Мысль эта вообще никак не приходила мне в голову, и я об этом сказала.
– Ты на него чары наложила? Или так ему так доверяешь?
Тут уж пришлось задуматься мне, и ответ нашла не сразу.
– Не то чтобы доверяю или не доверяю, мне это вообще не важно. Даже если появлялась там какая-нибудь женщина в мое отсутствие, все равно. Наверно, это потому, что я родом из мест, где у мужчины может быть десяток жен. И у хорошего мужа жены всегда между собою ладят. Какая ж тут ревность? Её моим воспитанием не предусмотрели.
И, переждав вспышку гомерического хохота, добавила:
– Я все его прелюбодеяния простила ему заранее, так же как он простил мне мои.
– Но твои поступки вынуждены, они проистекают из твоего положения невольницы. А он волен хотя бы в выборе женщины.
– И я поступала не совсем вынужденно, и он не так уж свободен.
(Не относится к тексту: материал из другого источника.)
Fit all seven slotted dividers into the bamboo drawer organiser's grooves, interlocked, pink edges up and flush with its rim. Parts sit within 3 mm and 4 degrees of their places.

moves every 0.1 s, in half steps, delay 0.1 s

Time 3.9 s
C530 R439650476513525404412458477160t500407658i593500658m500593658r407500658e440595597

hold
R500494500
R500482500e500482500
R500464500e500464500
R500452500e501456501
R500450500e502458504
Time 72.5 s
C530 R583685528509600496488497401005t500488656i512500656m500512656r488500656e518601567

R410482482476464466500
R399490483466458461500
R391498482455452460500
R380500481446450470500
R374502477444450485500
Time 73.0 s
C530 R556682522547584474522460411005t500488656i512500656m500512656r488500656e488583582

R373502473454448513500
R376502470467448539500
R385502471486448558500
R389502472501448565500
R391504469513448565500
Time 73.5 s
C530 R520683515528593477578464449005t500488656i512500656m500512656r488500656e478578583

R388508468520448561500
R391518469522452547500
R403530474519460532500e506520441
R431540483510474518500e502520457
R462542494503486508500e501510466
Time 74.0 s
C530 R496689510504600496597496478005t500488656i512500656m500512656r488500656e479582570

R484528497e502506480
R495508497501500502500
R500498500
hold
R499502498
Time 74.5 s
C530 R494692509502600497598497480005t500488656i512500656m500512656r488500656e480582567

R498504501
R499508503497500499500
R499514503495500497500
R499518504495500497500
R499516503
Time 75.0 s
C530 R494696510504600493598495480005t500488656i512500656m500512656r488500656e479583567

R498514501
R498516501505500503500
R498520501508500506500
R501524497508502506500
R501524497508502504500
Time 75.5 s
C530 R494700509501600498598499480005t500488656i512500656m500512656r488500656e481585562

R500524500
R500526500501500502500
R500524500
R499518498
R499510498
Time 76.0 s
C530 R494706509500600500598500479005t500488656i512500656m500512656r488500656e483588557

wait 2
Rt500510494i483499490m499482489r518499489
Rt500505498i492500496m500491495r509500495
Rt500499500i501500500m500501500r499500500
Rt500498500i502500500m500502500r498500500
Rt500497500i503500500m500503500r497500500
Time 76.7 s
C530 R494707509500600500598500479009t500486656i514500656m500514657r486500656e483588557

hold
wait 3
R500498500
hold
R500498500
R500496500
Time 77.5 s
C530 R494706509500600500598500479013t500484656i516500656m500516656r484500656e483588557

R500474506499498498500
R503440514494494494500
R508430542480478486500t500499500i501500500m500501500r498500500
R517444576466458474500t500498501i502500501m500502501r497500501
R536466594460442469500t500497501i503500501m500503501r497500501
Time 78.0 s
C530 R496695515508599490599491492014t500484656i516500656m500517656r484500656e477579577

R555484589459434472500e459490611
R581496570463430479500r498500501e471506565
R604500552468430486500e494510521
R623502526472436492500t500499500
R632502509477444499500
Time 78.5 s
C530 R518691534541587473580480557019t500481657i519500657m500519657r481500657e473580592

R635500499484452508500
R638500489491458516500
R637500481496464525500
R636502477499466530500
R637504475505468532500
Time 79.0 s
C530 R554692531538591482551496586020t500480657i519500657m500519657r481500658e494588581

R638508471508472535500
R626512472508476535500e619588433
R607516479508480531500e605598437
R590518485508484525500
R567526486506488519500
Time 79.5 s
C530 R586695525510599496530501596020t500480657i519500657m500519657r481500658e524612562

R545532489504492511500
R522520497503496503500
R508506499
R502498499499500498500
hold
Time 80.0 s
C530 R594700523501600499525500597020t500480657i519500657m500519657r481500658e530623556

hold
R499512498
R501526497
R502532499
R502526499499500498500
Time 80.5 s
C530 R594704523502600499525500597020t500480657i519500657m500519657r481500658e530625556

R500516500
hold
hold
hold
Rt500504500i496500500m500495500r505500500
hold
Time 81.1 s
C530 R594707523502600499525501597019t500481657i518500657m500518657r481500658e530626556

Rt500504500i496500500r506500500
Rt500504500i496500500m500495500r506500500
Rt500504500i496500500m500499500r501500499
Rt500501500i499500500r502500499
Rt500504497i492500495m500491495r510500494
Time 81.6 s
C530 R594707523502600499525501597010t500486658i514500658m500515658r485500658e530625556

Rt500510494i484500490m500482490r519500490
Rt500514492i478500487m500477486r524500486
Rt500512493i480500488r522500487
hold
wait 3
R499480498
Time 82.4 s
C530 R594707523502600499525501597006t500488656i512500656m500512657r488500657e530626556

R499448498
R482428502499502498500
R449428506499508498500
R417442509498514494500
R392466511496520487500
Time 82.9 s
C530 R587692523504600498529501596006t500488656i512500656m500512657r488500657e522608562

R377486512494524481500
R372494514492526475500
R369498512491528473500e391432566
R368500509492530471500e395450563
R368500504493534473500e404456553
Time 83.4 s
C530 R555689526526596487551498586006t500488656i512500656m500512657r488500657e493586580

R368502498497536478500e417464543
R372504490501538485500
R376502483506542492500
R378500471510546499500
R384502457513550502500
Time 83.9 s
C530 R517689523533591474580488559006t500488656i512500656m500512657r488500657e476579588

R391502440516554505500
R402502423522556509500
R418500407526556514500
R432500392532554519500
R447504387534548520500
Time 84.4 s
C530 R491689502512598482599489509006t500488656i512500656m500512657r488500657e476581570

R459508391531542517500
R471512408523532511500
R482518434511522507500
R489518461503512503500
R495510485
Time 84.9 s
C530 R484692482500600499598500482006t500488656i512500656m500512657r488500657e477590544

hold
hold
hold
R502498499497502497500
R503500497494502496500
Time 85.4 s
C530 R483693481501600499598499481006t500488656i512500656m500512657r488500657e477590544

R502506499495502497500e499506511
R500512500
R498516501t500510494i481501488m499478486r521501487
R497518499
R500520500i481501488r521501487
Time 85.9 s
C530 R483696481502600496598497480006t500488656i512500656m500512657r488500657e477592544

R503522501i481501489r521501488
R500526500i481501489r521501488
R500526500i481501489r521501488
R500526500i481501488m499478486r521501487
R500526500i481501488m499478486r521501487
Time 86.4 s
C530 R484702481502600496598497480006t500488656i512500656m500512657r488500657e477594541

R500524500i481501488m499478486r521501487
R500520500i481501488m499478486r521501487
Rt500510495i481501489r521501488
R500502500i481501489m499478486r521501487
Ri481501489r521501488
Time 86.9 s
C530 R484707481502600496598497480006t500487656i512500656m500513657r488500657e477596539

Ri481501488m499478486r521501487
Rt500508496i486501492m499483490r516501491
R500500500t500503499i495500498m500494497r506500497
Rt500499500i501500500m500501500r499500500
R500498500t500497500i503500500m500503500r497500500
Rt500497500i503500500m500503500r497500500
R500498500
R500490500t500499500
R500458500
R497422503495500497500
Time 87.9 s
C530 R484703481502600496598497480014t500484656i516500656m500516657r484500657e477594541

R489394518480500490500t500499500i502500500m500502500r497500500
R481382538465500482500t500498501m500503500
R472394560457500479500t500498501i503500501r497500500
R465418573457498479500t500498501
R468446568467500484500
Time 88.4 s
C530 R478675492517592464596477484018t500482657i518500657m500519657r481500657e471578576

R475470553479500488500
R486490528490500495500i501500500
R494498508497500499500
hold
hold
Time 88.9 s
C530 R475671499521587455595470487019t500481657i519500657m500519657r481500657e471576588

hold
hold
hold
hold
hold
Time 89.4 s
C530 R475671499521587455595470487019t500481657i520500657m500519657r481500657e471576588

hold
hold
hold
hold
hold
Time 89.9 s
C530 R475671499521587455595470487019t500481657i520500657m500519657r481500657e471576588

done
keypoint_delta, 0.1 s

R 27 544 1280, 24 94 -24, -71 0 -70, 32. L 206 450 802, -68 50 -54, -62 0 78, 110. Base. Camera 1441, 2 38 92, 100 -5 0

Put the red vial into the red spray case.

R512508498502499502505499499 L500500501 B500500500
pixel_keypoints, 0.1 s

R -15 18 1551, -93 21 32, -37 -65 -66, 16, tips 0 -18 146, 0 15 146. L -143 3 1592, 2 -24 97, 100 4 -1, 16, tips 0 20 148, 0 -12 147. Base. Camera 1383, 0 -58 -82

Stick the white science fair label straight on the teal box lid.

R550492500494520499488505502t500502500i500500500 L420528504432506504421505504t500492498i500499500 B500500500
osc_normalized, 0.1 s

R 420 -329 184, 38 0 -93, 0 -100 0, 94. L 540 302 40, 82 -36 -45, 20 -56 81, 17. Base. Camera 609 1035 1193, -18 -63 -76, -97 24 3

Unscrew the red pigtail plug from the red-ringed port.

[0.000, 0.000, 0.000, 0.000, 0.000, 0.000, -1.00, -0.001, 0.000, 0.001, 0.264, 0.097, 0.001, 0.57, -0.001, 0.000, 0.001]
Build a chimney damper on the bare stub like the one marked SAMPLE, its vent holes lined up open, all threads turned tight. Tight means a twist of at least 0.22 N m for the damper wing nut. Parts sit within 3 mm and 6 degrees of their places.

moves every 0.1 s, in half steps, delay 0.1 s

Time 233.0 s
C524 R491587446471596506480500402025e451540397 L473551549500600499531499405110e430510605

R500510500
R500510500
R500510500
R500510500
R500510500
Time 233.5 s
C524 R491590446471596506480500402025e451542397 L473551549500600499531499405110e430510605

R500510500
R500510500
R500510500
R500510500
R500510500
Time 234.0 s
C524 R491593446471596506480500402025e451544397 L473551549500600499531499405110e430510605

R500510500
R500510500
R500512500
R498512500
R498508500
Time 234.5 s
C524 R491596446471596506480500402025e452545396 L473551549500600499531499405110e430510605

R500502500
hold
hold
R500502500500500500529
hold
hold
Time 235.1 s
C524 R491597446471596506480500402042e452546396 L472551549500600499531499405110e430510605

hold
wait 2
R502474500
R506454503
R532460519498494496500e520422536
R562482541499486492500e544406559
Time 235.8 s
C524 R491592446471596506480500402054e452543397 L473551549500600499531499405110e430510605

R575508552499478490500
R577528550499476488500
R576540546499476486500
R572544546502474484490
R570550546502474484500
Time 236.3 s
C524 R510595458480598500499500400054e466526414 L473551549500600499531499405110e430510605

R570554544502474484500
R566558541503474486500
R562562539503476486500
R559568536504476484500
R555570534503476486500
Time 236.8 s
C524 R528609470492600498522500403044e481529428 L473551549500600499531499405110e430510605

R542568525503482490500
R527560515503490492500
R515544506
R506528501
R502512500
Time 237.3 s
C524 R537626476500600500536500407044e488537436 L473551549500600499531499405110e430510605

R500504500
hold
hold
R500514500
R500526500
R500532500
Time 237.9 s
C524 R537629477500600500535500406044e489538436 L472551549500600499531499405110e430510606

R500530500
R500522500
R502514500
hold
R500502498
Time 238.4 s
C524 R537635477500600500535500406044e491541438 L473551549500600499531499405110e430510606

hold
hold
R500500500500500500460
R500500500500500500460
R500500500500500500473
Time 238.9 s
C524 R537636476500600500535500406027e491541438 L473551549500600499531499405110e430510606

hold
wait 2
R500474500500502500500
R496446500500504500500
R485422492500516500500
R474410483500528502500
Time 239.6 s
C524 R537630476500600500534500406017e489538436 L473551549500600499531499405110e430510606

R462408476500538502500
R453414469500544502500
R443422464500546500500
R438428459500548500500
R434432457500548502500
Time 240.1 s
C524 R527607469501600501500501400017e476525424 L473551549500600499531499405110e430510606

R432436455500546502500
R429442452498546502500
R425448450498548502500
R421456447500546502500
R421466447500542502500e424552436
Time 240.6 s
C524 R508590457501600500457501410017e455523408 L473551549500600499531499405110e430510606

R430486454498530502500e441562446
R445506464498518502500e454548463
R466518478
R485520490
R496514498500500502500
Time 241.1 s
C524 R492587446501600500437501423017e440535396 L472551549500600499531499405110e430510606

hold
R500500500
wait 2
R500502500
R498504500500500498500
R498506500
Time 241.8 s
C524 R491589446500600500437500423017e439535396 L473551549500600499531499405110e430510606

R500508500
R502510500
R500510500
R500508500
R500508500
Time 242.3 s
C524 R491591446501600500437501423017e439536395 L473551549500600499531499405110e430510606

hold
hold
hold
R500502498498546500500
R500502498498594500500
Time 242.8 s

Я ведь могла бы отказать тебе, так? Могла, даже если в той бумаге было написано, что я невольница. И могла бы исчезнуть из твоего дома сразу, как только та бумага потеряла значение. Но я тут, и что это значит? Грешим помаленьку, господа! А если я грешу, значит, и ему можно, иначе просто несправедливо. Меня месяц нет, а нужда приспела? Пускай встряхнется! Меня он точно не позабудет, кто б его там на себя ни затащил. Так что и спрашивать его не стану, когда вернусь.
Закончилось все неожиданно. В один из вечеров лейтенант появился мрачнее тучи.
– На, читай! Белен догадалась, где ты, из-за этого письма. По правде, это было не трудно. Объяснение было бурным, кажется, она обиделась. То ли за себя, то ли за тебя… во всяком случае, за то, что я задержал тебя в своем доме.
У меня сердце ухнуло при виде размашистого почерка мужа. Он написал на хорошо известный адрес в Гаване, и письмо попало прямо в руки доньи Белен.
Факундо писал, что все здоровы, что мальчик растет, что все спокойно без меня, но скучно и плохо. Дон Федерико еще сильнее мрачнел.
– Поехали к кузине. Ей не терпится видеть тебя сию же минуту. Будет расспрашивать – свали все на меня: увез из дома, показал тебе купчую и никуда из дома не выпускал. И не благодари, это не я такой добрый. Это все Белен мне про меня же сказала, и я так и ждал, что надает оплеух. И лучше бы уж надавала! Она пожаловалась деду, а дед устроил такой разнос, что уши горят и в печенке тошно.
Сеньора родила девочку (я уже об этом знала) и собиралась в непродолжительном времени домой.
Проведя меня в свои комнаты, спросила без предисловий:
– Почему ты перебегаешь дорогу между мной и моими мужчинами?
Точь-в-точь разъяренная кошка она была: глаза горят, хвост трубой и когти выпущены. Что там дон Федерико говорил про пилюлю? Я подумала, что он раньше меня ее увидел в таком состоянии и свою ошибку понял. "Обиделась то ли за себя, то ли за тебя…" Перед глазами была сцена ревности в чистом виде. И что-то похожее я уже видела. Не оскорбленное самолюбие законной супруги, а именно горячая женская ревность. И совсем не хотелось опять нарваться на затрещины.
– Вы имеете в виду мужа или кузена?
– Федерико, конечно, я имею в виду! Фернандо ты уже даром не нужна, судя по тому, что он тебя поставил на кон!
– Ну и зря вы так подумали. Просто, чтоб вас не волновать перед родами, никто не стал писать о том, что дон Фернандо стал вытворять в усадьбе после вашего отъезда. А дона Федерико вы, как я поняла, и слушать не стали.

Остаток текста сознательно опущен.